Griet Coppé neemt na 24 jaar afscheid als schepen van Roeselare: “Voor mij een hele eer”
Griet Coppé is een van de vier schepenen die eind dit jaar afscheid nemen van hun functie. Met 24 jaar op de teller is ze al het langst actief als schepen. Een periode waarin ze veel zag veranderen. Ze was lange tijd de enige vrouw in het schepencollege, maar stond meer dan haar mannetje. De eerste jaren nam ze vooral welzijnsthema’s voor haar rekening, de laatste jaren hield Griet zich bezig met de mobiliteitsvraagstukken. “Iedereen heeft wel een mening over mobiliteit, maar het was voor mij vooral een bevoegdheid waar ik mijn tanden kon inzetten”, aldus Griet.
Griet Coppé (64) is getrouwd met Rik Witdouck en de moeder van Heleen en Thomas. Tijdens de gemeenteraadsverkiezingen van oktober 1994 stond ze voor het eerst op een gemeenteraadslijst en werd ze meteen ook verkozen.
Vanwaar kwam dat engagement?
“Velen denken dat mijn ouders aan de basis lagen en voor een deel was dat ook wel zo. Mijn beide ouders hebben zich politiek geëngageerd en werden gemeenteraadslid.

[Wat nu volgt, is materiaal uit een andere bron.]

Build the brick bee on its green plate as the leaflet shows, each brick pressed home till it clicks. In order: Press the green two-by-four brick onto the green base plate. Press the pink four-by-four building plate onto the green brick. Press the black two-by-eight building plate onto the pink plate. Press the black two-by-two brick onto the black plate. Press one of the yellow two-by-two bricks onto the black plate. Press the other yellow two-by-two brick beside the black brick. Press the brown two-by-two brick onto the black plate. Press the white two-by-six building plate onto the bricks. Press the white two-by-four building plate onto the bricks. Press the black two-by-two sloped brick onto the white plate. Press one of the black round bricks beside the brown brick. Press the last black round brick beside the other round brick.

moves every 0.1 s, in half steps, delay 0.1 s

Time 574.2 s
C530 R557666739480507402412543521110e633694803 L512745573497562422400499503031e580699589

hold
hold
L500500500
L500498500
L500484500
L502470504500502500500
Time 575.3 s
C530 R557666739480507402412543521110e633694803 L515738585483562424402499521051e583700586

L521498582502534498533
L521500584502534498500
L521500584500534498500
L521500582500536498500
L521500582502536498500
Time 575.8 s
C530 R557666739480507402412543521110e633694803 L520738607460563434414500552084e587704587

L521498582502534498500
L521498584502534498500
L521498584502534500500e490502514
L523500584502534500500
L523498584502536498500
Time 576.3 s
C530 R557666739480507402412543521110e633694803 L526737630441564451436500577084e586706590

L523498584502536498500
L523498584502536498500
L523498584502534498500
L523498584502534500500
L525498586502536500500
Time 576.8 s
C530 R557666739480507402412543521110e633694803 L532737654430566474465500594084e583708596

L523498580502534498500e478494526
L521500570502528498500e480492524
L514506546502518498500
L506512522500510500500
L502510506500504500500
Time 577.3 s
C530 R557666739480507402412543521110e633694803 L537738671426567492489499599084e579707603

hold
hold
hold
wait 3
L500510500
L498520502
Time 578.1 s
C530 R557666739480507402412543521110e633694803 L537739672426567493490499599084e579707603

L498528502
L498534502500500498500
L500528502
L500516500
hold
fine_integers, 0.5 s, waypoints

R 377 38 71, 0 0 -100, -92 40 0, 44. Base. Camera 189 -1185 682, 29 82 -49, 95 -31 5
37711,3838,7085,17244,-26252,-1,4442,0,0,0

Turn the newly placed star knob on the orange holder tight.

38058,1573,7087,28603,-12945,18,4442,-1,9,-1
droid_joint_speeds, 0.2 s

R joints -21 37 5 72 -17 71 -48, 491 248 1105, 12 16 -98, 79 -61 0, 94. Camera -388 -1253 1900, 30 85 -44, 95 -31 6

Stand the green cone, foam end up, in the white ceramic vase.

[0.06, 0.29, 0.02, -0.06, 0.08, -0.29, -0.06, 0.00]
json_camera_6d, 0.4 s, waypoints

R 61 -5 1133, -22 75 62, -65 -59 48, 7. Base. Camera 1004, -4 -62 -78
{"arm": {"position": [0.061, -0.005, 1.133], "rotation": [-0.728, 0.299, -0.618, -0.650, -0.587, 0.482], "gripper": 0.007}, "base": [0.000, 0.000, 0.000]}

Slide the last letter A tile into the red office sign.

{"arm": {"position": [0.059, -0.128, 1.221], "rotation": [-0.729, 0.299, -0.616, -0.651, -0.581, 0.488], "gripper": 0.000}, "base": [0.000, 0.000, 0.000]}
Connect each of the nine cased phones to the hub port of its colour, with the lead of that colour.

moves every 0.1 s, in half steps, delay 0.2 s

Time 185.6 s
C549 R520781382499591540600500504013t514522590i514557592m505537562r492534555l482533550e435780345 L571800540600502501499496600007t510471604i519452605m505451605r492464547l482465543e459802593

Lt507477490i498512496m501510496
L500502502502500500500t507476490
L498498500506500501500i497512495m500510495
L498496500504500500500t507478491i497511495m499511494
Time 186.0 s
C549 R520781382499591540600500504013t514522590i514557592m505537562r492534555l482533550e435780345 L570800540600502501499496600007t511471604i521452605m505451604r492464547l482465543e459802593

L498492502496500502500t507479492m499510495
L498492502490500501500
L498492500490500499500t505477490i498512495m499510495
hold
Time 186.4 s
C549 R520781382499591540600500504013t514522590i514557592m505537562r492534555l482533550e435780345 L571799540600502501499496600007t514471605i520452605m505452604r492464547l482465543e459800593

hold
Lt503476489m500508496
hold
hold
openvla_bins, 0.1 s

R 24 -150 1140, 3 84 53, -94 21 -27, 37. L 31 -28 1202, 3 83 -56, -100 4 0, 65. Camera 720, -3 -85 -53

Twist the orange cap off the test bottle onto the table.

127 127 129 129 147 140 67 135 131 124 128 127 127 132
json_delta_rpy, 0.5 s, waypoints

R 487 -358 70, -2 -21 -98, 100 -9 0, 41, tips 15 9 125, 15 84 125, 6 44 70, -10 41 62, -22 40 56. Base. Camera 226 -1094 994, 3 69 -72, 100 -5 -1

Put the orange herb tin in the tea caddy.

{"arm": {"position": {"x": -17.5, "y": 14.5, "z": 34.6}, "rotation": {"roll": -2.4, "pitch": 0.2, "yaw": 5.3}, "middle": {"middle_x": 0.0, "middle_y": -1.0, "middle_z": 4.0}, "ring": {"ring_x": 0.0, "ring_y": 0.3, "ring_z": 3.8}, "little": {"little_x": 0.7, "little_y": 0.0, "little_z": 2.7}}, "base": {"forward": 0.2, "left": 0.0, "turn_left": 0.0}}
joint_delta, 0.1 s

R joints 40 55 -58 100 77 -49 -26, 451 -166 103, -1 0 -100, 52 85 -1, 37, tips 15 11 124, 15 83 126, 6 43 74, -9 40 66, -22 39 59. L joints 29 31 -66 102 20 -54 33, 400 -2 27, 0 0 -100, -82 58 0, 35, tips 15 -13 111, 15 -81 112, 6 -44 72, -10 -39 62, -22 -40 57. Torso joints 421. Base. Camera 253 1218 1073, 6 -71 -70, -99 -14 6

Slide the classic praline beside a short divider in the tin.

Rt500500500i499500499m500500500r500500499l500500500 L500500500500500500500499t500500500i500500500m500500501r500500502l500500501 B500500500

Op basis van het aantal stemmen maakte mijn moeder zelfs aanspraak op een schepenfunctie, maar als vrouw was dat toen allesbehalve evident. Dat ik effectief de stap zette, kwam door politica Paula D’Hondt. Tijdens een bevlogen speech vertelde ze dat je als vrouw niet alleen van langs de zijlijn moet pleiten voor meer vrouwen in de politiek, maar op een bepaald moment ook zelf aan de slag moet. Alleen op die manier zouden we stappen zetten richting gelijkheid. Voor mij was dat de vonk om me kandidaat te stellen. Ik ben in 1994 voor het eerst opgekomen en werd meteen verkozen voor de gemeenteraad, ik had toen meer dan 1.360 stemmen. Voor een nieuwkomer was dat enorm. Meteen werd de afspraak gemaakt dat ik na drie jaar ervaring in de gemeenteraad Aziz Charkaoui zou opvolgen als schepen.”
Je eerste bevoegdheden waren burgerzaken en… emancipatie. Het zegt effectief veel over de heersende tijdsgeest.
“Emancipatie als bevoegdheid is op vandaag ondenkbaar, nu is dat gewoon gelijkekansenbeleid. Een van mijn taken bestond er toen effectief in om te waken over gelijkheid tussen man en vrouw.”
Je kwam ook terecht in een schepencollege vol mannen.
“Ze waren vooral blij dat er met mij opnieuw een vrouw in het schepencollege zat. Midden jaren 90 was toch al het moment dat dit belangrijk was voor de perceptie naar buitenaf, ook al was de werking van het college toen nog heel anders dan nu. In de gemeenteraad was roken al verboden, maar in het schepencollege nog niet. Het was de tijd dat ze nog met een sigaar en whisky bij de hand zaten te vergaderen. Ik heb nooit gerookt en drinken doe ik met mate. Ik weet nog hoe mijn kleren iedere keer na afloop stonken, dat was best vervelend. De gemeenteraad verliep ook nog helemaal anders, onder meer doordat er nog een bar was. Tussen de raadsleden heb je er altijd die bij wijze van spreken konden blijven hameren op een punt. Als we die naar de bar zagen lopen, wisten we dat het allemaal een stuk vlotter zou verlopen. Ervaring leert dat er maar weinig van de bar terugkeerden (lacht). Ik was ook de eerste vrouwelijke CD&V-schepen in Roeselare en 13 jaar lang ook de enige vrouwelijke schepen. De laatste jaren waren we met drie en in januari zal dat met Mieke nog steeds het geval zijn. De politiek moet een weerspiegeling zijn van de maatschappij.”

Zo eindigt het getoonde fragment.